Several Injured, Detained amid Clashes with Police in Yerevan over Nagorno-Karabakh Hostilities

Several Injured, Detained amid Clashes with Police in Yerevan over Nagorno-Karabakh Hostilities

TEHRAN (Tasnim) – In total, 34 people have been injured during clashes near the Armenian government building in Yerevan on Tuesday, including 16 law enforcement officers, the Health Ministry said.
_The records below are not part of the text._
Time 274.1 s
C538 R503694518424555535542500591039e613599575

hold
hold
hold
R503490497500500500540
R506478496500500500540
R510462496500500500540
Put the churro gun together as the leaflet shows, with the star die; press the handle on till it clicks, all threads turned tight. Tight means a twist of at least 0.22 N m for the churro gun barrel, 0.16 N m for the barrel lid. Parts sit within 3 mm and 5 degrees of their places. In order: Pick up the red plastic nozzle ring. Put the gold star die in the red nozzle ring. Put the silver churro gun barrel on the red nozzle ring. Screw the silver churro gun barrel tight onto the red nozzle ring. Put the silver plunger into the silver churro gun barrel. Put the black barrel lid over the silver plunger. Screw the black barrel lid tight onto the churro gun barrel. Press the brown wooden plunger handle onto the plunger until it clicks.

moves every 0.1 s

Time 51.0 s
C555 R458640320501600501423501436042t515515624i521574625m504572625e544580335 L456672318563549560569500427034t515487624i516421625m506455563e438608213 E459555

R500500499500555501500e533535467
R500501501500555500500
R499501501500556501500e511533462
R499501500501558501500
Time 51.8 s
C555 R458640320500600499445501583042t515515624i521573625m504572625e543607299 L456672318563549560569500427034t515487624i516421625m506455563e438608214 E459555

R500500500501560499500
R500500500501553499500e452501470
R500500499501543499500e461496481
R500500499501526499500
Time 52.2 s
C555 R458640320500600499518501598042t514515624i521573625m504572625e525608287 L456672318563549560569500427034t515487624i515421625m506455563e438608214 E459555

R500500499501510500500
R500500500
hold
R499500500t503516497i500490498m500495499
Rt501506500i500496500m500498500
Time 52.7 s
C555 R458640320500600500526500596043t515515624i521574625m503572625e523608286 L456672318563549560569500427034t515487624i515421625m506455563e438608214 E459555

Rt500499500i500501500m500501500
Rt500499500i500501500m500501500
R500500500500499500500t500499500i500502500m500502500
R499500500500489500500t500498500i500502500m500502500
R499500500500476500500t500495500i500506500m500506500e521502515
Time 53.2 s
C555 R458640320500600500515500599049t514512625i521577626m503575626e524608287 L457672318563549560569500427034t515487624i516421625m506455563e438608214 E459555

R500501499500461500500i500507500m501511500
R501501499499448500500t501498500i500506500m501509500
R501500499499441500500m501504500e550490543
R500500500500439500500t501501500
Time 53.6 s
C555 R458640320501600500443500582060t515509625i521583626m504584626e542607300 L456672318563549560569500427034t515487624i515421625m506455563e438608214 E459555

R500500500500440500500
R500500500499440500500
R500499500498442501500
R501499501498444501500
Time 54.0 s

“As a result of the clashes near the government building, according to preliminary data, 34 people were injured, including 16 police officers and 18 civilians,” the ministry said in a statement, Sputnik reported.

Moments earlier, the Armenian Investigative Committee detailed that "several" police cases were opened as detainees were held on the "suspicion of committing criminal acts."

Footage has surfaced across social media documenting continued clashes between demonstrators and law enforcement officials near government buildings in the Armenian capital.

At the time, the Russian embassy in Yerevan indicated the building had also been temporarily blocked by protesters in the area, with staffers then describing the situation as "tense."

The stream of demonstrations come on the heel of renewed tensions over Nagorno-Karabakh, a land-locked region in the South Caucasus that has been at the center of tensions between Armenia and Azerbaijan since the early 1990s after a movement for reunification with Armenia began in Nagorno-Karabakh in 1988. Military hostilities broke out in the region on two prior occasions in 1992 and again in 2020.

Along with various global leadership, the Russian Defense Ministry has called on both sides to immediately cease hostilities and return to efforts to renew the implementation of trilateral agreements. Kremlin spokesperson Dmitry Peskov earlier told reporters that a diplomatic settlement to the conflict still "exists."

A Wednesday statement issued by the Russian Foreign Ministry specifically calls on "the conflicting sides to immediately stop the bloodshed, cease hostilities and avoid casualties among the civilian population."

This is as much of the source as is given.